Container

Many people have heard of the container for a while or even use it every day. However, a question like "what is container" or "how container works" might still rise.

In this post, we will deep dive into the container.

Context

Before container era, we usually use visualization technology to limit and control system resources for the applications. However, it creates too much overhead on the physical machine. And thus, container as a lightweight solution emerged.

Overview

What is a container?

A container is a set of processes just like other processes you launched from the shell, except that it's being isolated in its namespace, cgroups, and union filesystem. It has everything it needs in its isolation: code, runtime, system tools, system libraries, settings and so on.

Docker is the dominant container option. However, there're various competitors such as CoreOS rkt, Ubuntu LXD. People standardize the container into the OCI specs and love to have various implementations.

Who needs a container?

Almost everyone.

Why need a container?

  • Container isolates physical resources such as CPU, memory, disk I/O and network from other containers.
  • Container isolates OS kernel resources such process id, mount points, user and group IDs from other containers.
  • Containers eliminates differences between development and staging environments and help reduce conflicts between teams running different software on the same infrastructure.

Solutions

Docker

Docker is the dominant container technology in the industry. Check Docker Overview for more information.

CoreOS rkt

CoreOS rkt is yet another application container engine. The advantage of rkt is its cloud-native nature. Check A security-minded, standards-based container engine: rkt.

LXC, LXD

LXC and LXD is system container engine. It offers an environment as close as possible as the one you'd get from a VM but without the overhead that comes with running a separate kernel and simulating all the hardware. Check linuxcontainer.org.

OCI

The Open Container Initiative or OCI develops specifications for standards on Operating System process and application containers. It defines two specs: the Runtime Specification and the Image Specification.

Bocker

Bocker is a container engine implemented in 100 lines of Bash code. It's mainly for education. Check p8952/bocker.

Inside the container

The way we start running a container can be explained in below bash code.

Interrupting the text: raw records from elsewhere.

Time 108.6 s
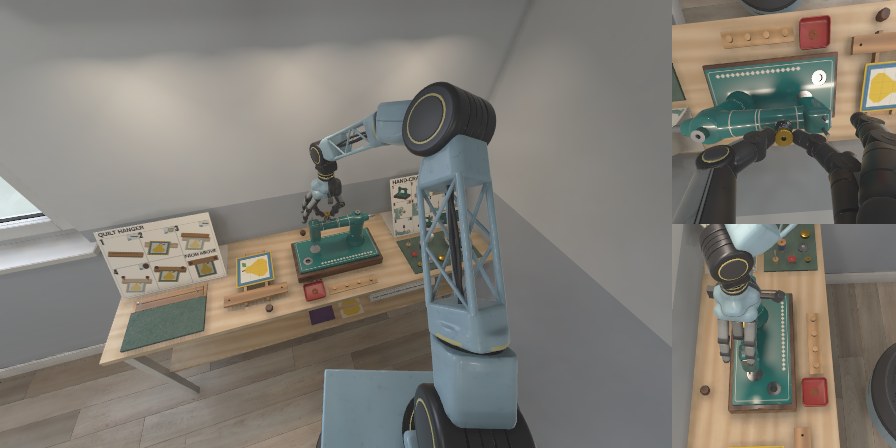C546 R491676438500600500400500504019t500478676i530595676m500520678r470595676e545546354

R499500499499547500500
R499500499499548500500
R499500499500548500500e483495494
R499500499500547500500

# Prepare a hash. We need it to identify our container.
$ uuid="ps_$(shuf -i 42002-42254 -n 1)"

# Prepare a root dir for all the containers.
$ btrfs_path='/var/bocker' && cgroups='cpu,cpuacct,memory';

# Prepare root filesystem based on the given `$image`.
$ btrfs subvolume snapshot "$btrfs_path/$image" "$btrfs_path/$uuid" > /dev/null

# Create a cgroup
$ cgcreate -g "$cgroups:/$uuid"

# Control cgroup resource
$ cgset -r cpu.shares=512 "$uuid"
$ cgset -r memory.limit_in_bytes=512000000 "$uuid"

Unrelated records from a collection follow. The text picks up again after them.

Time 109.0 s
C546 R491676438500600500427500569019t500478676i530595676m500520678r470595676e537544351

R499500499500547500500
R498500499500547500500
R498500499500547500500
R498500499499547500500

# Execute a given `$cmd` in the cgroup.
# We need to create a unique namespace for the command (unshare).
# We also need to change the root directory (chroot).
# We also need to mount the runtime (/proc).
# Logging is a bonus (tee).
$ cgexec -g "$cgroups:$uuid" \
                ip netns exec netns_"$uuid" \
                unshare -fmuip --mount-proc \
                chroot "$btrfs_path/$uuid" \
                /bin/sh -c "/bin/mount -t proc proc /proc && $cmd" \
                2>&1 | tee "$btrfs_path/$uuid/$uuid.log"

You don't necessarily need to remember all the commands above, since it's pointless if you aren't a container engine developer.

The container engine such as runC, rkt, lxc provides you a beautifully designed CLI that abstracts above process for you.

If you like reading Youtube video, Liz Rice just implemented the container from scratch in 40 minutes.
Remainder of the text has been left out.